Friday, August 8, 2008

Andrew Revkin's NYTimes Blog

‘Good Planets Are Hard to Find’
By Andrew C. Revkin, August 8, 2008

Here’s a summertime post about music, people, and the planet — lyrical and instrumental compositions that connect you with the “pale blue dot” or inspire you to live a life attuned, at least a little, to nature’s cycles. Several Dot Earthers recently included me in an email exchange about their favorite music along these lines, and my goal here is to take this conversation public. What music connects you to this sphere (and its nonhuman inhabitants)?

Some of my choices are below, along with some discussed by the emailers who started this, including Jeff Huggins, Mike Roddy and Elizabeth Tjader. As this music discussion was unfolding, out of the blue I received an email from Steve Forbert, commending the blog and offering up a couple of his songs for use here. One is “Good Planets Are Hard to Find,” which he wrote in 1996. I asked him for a quick response on music that links him to nature, and he popped back with an interesting initial combo: Debussy’s “Snowflakes are Dancing” and the end of “Black Magic Woman” by Santana. Here’s “Good Planets are Hard to Find”:

As some of you may know, my first passion besides science, long before I stumbled into journalism, was music. At 17, I bought a shattered 1949 Gibson Southern Jumbo for $30 (it really looked like the residue of a bar fight; actually the same model Steve is playing in the photo!). I rebuilt it, and I’ve been strumming and songwriting ever since in spare moments. (You can see me playing with the rest of Uncle Wade, the rustic-rootsy band I’m in, on the deck of the Hudson River sloop Clearwater.) For the most part, my own music and the environment don’t overlap, with a few exceptions — a song I wrote about hillside development and floods in the Rockies and another, Liberated Carbon, about this wacky fossil-fueled era.

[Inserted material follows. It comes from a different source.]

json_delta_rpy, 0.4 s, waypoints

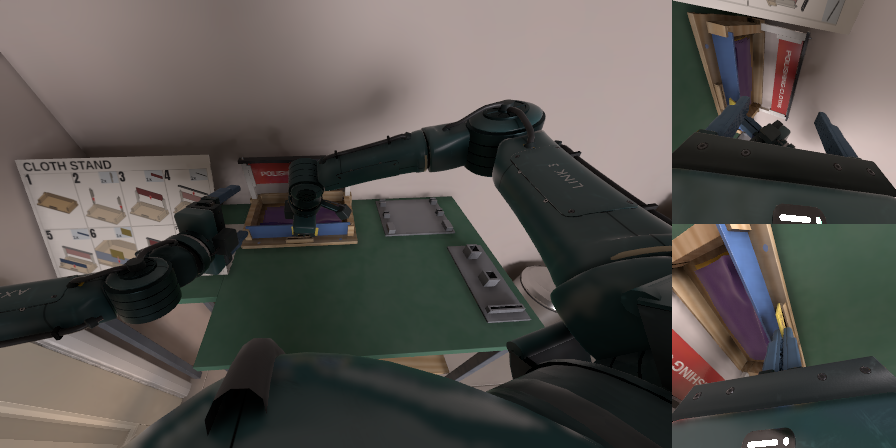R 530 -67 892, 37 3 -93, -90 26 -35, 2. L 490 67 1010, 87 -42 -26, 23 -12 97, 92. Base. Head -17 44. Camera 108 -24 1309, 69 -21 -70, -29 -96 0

But for now, I’m focusing on others’ compositions. My favorites? Beethoven’s Sixth Symphony, 4th movement. And of course Copland’s “Appalachian Spring.” From jazz, I still have my worn Chick Corea/Gary Burton LP of “Crystal Silence” (this is not that version; to me the vibraphone is what really does it). In the folk realm, I’ve always enjoyed Tom Paxton’s tune “Whose Garden Was This?,” which is a sobering thought experiment from the point of view of someone recalling that the world once had flowers, that birds really flew.